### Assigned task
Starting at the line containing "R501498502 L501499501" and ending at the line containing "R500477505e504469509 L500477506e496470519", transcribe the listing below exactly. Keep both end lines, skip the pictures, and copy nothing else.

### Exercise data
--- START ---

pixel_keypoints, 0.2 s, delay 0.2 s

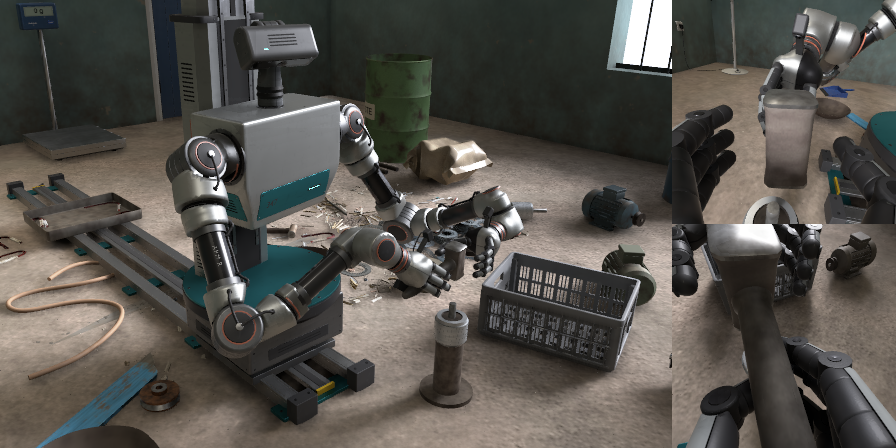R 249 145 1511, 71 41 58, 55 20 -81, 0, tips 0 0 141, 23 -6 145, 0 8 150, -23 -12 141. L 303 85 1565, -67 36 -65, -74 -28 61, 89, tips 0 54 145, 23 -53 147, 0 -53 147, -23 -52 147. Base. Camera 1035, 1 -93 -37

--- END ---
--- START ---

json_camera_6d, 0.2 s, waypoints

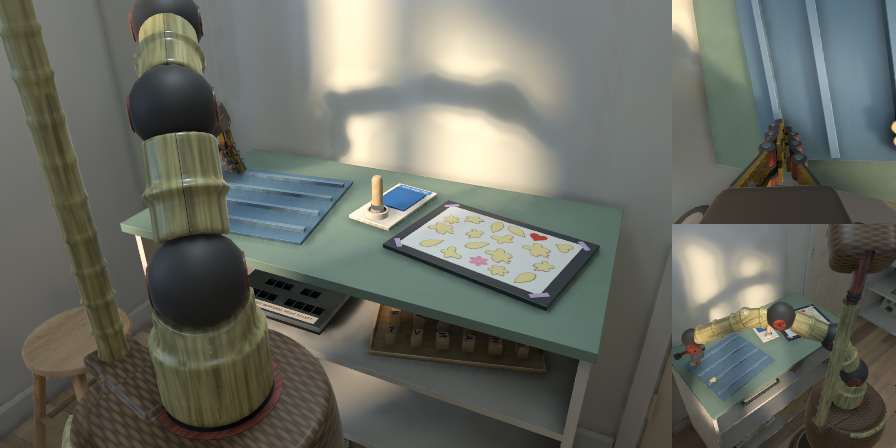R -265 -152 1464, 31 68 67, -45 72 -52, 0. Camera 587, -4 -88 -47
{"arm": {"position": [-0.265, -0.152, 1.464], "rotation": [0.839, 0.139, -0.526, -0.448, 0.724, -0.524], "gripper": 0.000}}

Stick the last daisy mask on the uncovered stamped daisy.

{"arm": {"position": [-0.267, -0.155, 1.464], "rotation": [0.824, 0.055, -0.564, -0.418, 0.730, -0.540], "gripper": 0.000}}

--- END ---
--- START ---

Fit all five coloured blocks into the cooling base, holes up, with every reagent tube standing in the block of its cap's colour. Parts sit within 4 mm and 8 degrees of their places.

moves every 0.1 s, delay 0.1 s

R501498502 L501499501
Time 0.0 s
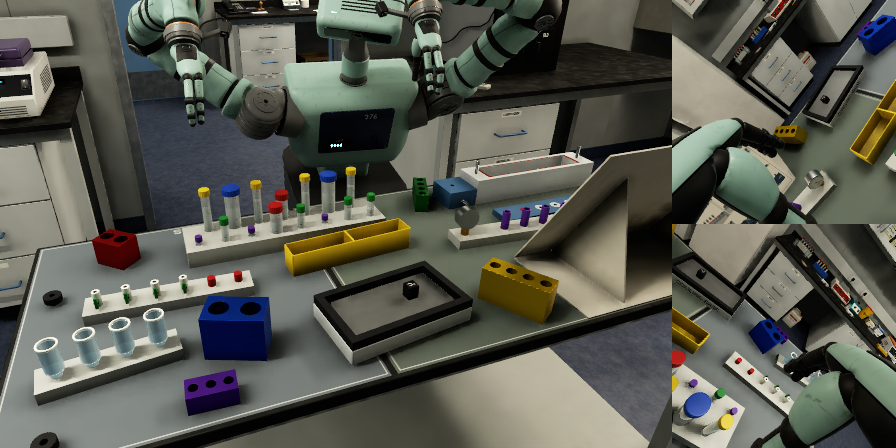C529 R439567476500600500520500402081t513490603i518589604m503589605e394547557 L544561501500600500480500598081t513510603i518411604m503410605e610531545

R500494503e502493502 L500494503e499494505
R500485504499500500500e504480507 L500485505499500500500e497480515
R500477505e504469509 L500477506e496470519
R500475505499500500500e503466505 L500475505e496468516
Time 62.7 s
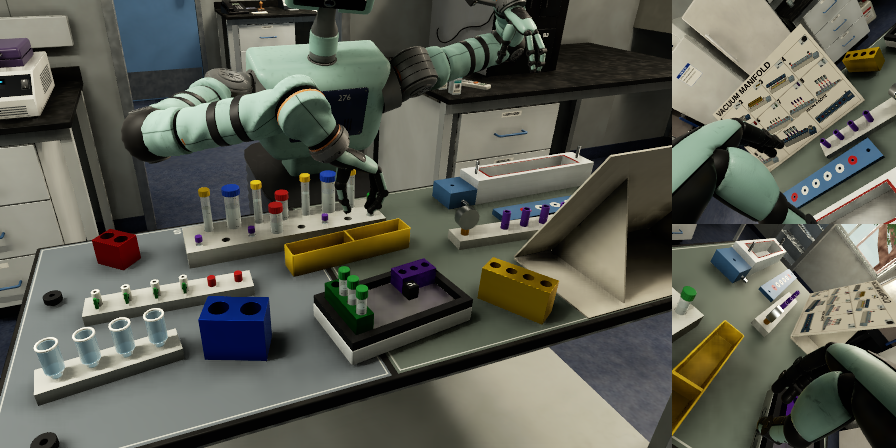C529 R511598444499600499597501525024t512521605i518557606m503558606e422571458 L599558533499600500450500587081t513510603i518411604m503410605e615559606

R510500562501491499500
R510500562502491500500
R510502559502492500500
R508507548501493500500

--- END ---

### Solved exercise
R501498502 L501499501
Time 0.0 s
C529 R439567476500600500520500402081t513490603i518589604m503589605e394547557 L544561501500600500480500598081t513510603i518411604m503410605e610531545

R500494503e502493502 L500494503e499494505
R500485504499500500500e504480507 L500485505499500500500e497480515
R500477505e504469509 L500477506e496470519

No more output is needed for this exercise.